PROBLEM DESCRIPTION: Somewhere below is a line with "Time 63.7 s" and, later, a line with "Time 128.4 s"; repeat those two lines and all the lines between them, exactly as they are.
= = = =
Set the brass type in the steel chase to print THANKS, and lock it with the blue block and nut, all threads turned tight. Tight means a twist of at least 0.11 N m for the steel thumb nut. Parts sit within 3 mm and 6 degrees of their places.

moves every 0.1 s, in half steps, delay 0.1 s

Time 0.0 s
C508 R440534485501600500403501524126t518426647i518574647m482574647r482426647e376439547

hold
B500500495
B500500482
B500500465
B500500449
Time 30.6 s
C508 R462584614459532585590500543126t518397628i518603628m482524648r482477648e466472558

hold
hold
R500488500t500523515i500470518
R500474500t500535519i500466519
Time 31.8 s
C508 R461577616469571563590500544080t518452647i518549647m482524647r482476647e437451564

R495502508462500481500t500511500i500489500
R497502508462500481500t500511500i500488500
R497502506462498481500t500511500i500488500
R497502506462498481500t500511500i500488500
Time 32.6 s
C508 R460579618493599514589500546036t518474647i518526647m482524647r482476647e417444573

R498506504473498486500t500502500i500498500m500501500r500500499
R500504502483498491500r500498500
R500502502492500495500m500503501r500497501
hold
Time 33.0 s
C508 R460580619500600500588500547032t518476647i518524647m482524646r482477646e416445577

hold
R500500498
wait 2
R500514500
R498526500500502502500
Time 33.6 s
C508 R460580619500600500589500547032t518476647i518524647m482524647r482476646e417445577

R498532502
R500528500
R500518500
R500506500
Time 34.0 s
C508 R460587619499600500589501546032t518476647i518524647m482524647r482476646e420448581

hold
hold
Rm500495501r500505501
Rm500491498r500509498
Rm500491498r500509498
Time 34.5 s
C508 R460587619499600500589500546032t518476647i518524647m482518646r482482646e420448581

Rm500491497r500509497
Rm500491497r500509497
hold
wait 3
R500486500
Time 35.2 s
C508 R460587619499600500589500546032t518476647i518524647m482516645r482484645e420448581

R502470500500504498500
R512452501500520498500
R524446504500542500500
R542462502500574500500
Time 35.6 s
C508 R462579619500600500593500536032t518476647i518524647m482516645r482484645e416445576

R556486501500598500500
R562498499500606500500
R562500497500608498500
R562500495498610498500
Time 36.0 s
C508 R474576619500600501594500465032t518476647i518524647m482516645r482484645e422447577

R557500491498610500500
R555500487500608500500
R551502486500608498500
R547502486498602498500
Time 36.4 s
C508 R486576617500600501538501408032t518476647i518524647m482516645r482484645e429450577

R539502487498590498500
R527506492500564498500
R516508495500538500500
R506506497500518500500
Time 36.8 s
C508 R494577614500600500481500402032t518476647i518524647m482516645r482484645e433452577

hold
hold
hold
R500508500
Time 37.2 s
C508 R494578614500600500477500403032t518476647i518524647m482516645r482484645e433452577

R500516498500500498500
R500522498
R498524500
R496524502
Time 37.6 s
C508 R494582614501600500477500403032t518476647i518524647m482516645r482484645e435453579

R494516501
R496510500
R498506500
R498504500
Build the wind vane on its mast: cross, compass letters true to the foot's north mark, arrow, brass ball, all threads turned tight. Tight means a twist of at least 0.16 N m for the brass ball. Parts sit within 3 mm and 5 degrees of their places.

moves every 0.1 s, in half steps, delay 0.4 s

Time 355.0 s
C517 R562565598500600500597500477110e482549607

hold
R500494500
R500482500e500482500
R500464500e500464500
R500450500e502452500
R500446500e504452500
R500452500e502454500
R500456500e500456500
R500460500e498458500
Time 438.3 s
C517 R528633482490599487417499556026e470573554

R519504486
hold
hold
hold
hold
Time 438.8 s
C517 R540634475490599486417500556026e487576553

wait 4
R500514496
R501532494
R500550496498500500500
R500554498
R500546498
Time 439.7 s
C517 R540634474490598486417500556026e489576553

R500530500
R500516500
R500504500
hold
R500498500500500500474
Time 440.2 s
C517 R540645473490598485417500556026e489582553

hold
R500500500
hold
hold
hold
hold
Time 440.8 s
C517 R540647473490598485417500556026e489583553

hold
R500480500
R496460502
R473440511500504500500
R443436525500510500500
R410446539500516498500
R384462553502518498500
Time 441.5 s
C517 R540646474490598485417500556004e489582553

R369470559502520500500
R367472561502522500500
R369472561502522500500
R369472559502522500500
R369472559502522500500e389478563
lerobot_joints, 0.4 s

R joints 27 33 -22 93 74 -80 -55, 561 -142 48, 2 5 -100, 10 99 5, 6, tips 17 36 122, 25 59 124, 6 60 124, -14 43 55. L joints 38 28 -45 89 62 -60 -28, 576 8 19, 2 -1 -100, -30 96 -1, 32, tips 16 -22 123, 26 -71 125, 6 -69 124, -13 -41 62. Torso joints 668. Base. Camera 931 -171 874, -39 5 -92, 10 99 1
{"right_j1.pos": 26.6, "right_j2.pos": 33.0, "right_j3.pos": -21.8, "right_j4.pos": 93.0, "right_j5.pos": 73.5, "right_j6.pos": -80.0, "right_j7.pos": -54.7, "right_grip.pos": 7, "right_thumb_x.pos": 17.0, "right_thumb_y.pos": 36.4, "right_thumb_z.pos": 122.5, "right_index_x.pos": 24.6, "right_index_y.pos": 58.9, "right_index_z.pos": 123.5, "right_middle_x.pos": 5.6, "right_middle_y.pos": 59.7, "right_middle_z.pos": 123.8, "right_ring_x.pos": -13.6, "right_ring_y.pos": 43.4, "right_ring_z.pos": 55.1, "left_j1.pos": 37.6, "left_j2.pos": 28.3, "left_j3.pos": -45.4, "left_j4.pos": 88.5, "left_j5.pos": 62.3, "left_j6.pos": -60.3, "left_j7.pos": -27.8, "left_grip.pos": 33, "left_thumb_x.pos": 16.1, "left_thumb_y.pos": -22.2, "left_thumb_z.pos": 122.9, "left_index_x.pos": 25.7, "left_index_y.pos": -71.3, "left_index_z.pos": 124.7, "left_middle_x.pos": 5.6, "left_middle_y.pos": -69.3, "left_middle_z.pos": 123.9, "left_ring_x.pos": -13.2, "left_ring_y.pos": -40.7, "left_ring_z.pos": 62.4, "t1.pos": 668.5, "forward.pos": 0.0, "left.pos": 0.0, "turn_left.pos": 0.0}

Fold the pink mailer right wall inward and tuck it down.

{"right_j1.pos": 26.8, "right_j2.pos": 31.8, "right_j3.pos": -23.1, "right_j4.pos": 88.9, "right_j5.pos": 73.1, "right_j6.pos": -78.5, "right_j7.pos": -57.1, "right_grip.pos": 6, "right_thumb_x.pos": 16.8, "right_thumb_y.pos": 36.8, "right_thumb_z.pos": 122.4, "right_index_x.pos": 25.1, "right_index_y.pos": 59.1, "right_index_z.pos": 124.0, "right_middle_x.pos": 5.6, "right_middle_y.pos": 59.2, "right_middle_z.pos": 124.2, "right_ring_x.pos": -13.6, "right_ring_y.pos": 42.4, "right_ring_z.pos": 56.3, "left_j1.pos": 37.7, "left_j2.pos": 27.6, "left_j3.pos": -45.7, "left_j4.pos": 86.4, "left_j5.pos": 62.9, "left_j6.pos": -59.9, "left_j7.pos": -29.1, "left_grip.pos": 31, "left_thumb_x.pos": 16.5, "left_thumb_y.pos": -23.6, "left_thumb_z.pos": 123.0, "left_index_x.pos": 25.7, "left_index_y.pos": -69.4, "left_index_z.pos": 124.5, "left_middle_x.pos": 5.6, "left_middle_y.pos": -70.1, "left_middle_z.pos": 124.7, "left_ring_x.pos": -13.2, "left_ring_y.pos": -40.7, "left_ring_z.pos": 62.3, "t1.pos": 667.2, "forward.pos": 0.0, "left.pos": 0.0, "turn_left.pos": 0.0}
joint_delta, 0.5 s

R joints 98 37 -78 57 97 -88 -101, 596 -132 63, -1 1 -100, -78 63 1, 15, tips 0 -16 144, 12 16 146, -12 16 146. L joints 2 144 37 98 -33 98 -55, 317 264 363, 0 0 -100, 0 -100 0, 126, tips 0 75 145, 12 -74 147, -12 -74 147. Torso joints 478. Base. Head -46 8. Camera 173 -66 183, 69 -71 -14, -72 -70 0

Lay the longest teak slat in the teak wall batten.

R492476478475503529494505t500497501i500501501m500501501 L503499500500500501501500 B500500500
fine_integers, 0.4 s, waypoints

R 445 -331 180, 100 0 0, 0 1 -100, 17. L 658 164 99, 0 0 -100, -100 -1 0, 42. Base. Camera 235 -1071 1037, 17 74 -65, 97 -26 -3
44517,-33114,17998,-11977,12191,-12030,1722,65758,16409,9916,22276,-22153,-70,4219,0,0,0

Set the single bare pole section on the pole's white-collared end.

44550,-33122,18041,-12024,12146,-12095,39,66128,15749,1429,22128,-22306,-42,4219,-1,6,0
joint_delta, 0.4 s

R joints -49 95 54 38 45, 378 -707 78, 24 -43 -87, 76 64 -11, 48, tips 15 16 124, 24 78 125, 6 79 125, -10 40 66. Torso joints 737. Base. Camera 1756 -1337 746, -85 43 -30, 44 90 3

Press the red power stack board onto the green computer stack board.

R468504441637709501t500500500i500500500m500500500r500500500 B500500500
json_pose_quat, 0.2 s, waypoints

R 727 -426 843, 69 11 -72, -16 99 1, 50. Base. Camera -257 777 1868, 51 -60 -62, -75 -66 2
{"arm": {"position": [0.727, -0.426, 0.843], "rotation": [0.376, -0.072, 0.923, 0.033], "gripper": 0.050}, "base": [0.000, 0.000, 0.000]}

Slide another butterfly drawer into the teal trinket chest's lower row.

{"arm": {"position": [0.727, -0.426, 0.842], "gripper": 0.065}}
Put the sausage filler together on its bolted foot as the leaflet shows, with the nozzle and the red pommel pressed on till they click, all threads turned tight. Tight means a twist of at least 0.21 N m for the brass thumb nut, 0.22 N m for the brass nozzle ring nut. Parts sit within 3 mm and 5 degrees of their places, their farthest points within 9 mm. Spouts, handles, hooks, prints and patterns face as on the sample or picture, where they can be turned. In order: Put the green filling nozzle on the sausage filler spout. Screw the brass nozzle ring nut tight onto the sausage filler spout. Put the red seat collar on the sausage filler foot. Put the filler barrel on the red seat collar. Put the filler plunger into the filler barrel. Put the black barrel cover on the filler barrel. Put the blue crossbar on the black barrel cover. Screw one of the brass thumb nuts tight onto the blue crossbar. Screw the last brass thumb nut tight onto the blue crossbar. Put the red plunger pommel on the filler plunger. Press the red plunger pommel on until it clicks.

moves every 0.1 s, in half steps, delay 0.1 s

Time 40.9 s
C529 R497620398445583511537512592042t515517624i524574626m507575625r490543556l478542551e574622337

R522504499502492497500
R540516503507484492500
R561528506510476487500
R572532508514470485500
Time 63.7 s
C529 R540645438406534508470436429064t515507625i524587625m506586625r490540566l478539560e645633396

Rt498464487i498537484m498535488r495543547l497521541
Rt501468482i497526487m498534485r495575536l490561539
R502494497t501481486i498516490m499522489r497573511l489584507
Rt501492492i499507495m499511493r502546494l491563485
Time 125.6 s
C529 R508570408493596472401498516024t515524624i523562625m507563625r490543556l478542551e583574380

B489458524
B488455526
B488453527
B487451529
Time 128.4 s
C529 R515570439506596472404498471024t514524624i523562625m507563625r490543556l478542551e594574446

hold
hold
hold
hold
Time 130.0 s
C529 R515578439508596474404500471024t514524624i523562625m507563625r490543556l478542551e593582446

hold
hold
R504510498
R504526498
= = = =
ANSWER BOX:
Time 63.7 s
C529 R540645438406534508470436429064t515507625i524587625m506586625r490540566l478539560e645633396

Rt498464487i498537484m498535488r495543547l497521541
Rt501468482i497526487m498534485r495575536l490561539
R502494497t501481486i498516490m499522489r497573511l489584507
Rt501492492i499507495m499511493r502546494l491563485
Time 125.6 s
C529 R508570408493596472401498516024t515524624i523562625m507563625r490543556l478542551e583574380

B489458524
B488455526
B488453527
B487451529
Time 128.4 s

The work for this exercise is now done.